Pharmacies ease GP waits

Springvale pharmacist Richard Lim, left, says the pilot scheme has benefited patients with everyday health conditions. (Gary Sissons: 433470)

by Sahar Foladi

Pharmacists will gain wider presciption powers under the expansion of the Community Pharmacist Pilot program, which has stirred discontent in the health sector.

Once a trial in October 2023, the CPP program is set to be a permanent fixture from 1 July, as announced in the 2025-’26 state budget among other health sector investments.

The Royal Australian College of GPs (RACGP) has warned the State Government against the program’s expansion due to patient safety concerns, despite the reported success of the trial.

RACGP state chair Dr Anita Munoz said that patient care will be compromised and has labelled the move as “not the right solution”, “cheap” and an “easy fix.”

“Patient safety must come first ahead of pharmacy owner profits.

“Patients are better off booking a consult with a regular GP who knows them and their history.

“GPs value the work of pharmacists in communities across Australia…however pharmacists don’t have the training required to properly diagnose medical conditions, and this raises the risk of inappropriate treatment, as well as misdiagnosis.”

She said a GP spends a decade training to diagnose conditions, something that is not “easily taught over a few weeks via an online course.”

Health conditions covered under the pilot program was for shingles, mild plaque psoriasis, uncomplicated urinary tract infections, travel health vaccinations and resupply of select oral contraceptive pills without prescription.

The expansion of the program will add 22 everyday health conditions including asthma, nausea, ear infections, wound management and type 2 diabetes.

Richard Lim OAM, a pharmacist and former deputy mayor of City of Greater Dandenong, was one of the first to join the CPP program.

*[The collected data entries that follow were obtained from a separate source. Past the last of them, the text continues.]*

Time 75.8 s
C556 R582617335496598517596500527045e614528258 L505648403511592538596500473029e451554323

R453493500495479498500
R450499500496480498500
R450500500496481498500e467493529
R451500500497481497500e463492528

His staff members speak a total of seven languages providing an accessible service with clear communication, he says.

He rejects claims of potential misdiagnoses by pharmacists and any patient threat as a result.

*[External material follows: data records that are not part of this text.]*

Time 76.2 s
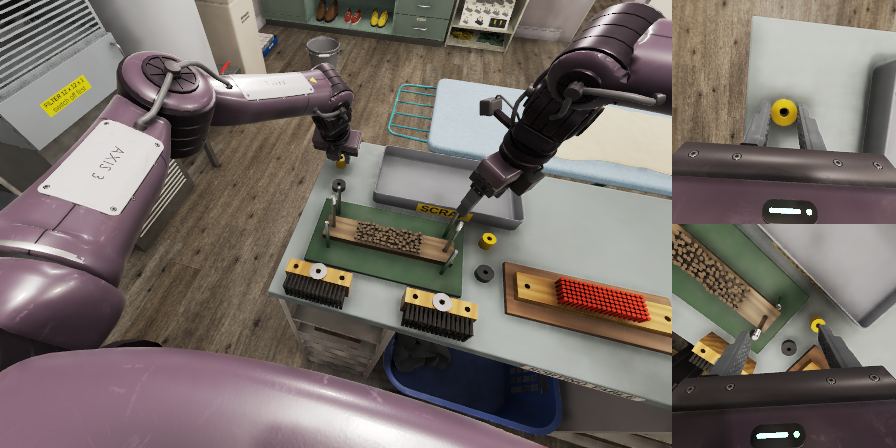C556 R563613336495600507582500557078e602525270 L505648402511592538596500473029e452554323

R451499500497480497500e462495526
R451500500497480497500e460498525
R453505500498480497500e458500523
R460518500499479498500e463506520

“A lot of people attend the pharmacy because we can give them medicines without a GP prescription to help ease the pressure from the system, but for more serious conditions we will send them to the GP.

“The GPs don’t understand the benefit they receive from the pharmacist.

“As an allied profession we need to work together for the benefit of our community.

“If there’s anything we can’t prescribe we always refer them to the GP. Mostly we do refer them to the GP and then they receive the prescription.”

The CPP program potentially saved patients from waiting for days before they could see a GP.

Senior lecturer at the RMIT University Dr Julie Stevens acknowledges the independent evaluation of the program after its first 12 months of service delivery.

She says the report suggested the pilot was able to improve access to care with 93 per cent of respondents receiving care within 24 hours independent of its location.

However, she also says all prescribers regardless of their discipline must be “adequately trained in both diagnosis and treatment of conditions.”

“Pharmacists participating in the service must successfully complete specified training for each of the specific clinical streams listed within the program before providing services.

“Additionally, pharmacists used evidence-based clinical guidelines in the delivery of the services.

“Adequate training puts patient safety as the priority, and pharmacists understand the limitations of their scope of practice and when to refer on to a GP or other medical professional.

“While we all agree that patient safety is of paramount importance, access to timely, quality care is important too.”

The independent report on the pilot also reported no serious patient safety concerns.

Previously, 39 per cent of patients waited for 24 hours or more for a medical appointment for urgent care needs according to the Australian Bureau of Statistic.

In the 12 months of the pilot, 87 per cent of respondents who received care said they would’ve used a GP service if the pilot was not available.

There’s no out-of-pocket cost for patients to visit a community pharmacy for a consultation for the expanded healthcare services.

The Pharmacy Guild of Victoria welcomed the news as “a win for every Victorian.”